SQL IO Performance

  • Teal,

    Thank you for the long response. I've reviewed again a number of the points you brought up and have branched out on a few other areas as well. I'll summarize what I've learned and where my study of this problem is branching.

    1. Some details missing:

    None of the systems are on SANS. These are all local SCSI based RAID controllers with 4 or 5 volumes. All volumes are mirrors. Because of customer need, we've had to revert the production server back to the previous version of the software. I brought the production database back in-house to run on a second lab server that is set up with identical hardware to the first lab server. We had originally configured the second server to run the original version of the software in parallel with the new version.

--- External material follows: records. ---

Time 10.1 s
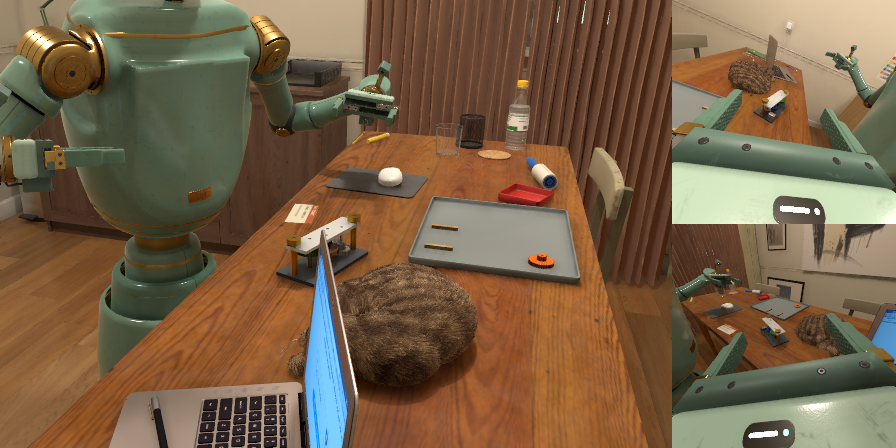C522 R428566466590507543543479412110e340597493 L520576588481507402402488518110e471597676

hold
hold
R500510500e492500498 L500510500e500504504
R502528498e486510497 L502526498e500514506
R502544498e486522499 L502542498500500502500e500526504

    I secretly hoped that there was just a difference with the Production versus lab environment, but the restored database performs at or below the production rates on the second lab server.

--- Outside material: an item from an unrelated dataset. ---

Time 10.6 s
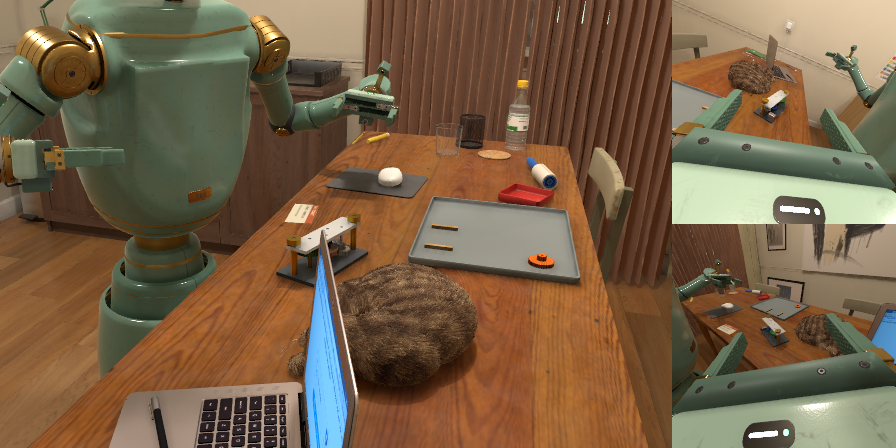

    The lab servers both have 32Gb of RAM and SQL Server has a min/max setting of 0/30270. MaxDOP is 0 over 8 Cores. The original, well performing database is over 171Gb in size now and the other database is currently around 8 Gb.

    These are dedicated SQL Servers and have no other network or service responsibilities. We will run the desktop application occasionally for development purposes. There is a management agent service as part of the application, but its activity on the server has not seemed to have an impact on the first lab server and currently it is turned off on the second lab server.

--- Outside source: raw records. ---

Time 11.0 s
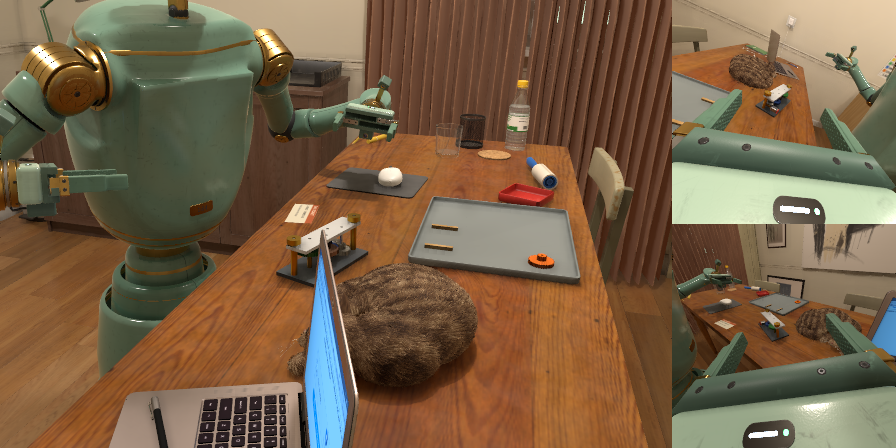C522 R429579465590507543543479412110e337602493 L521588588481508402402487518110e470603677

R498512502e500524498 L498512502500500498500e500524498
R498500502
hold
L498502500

    2. I did some more internet trolling and decided to check out sys.dm_io_virtual_file_stats. The article I read gave some formulas for a Write Latency calculation by taking the io_stall_write_ms and dividing it by the num_of_writes. The latency on the well performing server is 2 (log), 192 (Primary) and 18 (EventData). The equivalent latency on the other server is 2, 43, and 39. So again, the results seem to be reversed. The machine with the problem overall seems better off than the one I'd like to match performance wise.

    3. My research has turned another direction. I ran a sample of the normalization procedure which I'm currently concerned about on the Production server and the Lab server with the Show Execution Plan turned on. I discovered that the Optimizer creates very different plans on the two machines. When I deployed to the second server, I ran another sample and got the same query plan as production. I've begun looking at the Schema again even though the production database was generated from scripts made from the lab server. The execution plan does not indicate that there is a missing index that could improve the speed of the performance, but the server with the problem is showing an extra loop join in critical points in the procedure. I'm going through the database structure again trying to understand why two different query plans would be generated.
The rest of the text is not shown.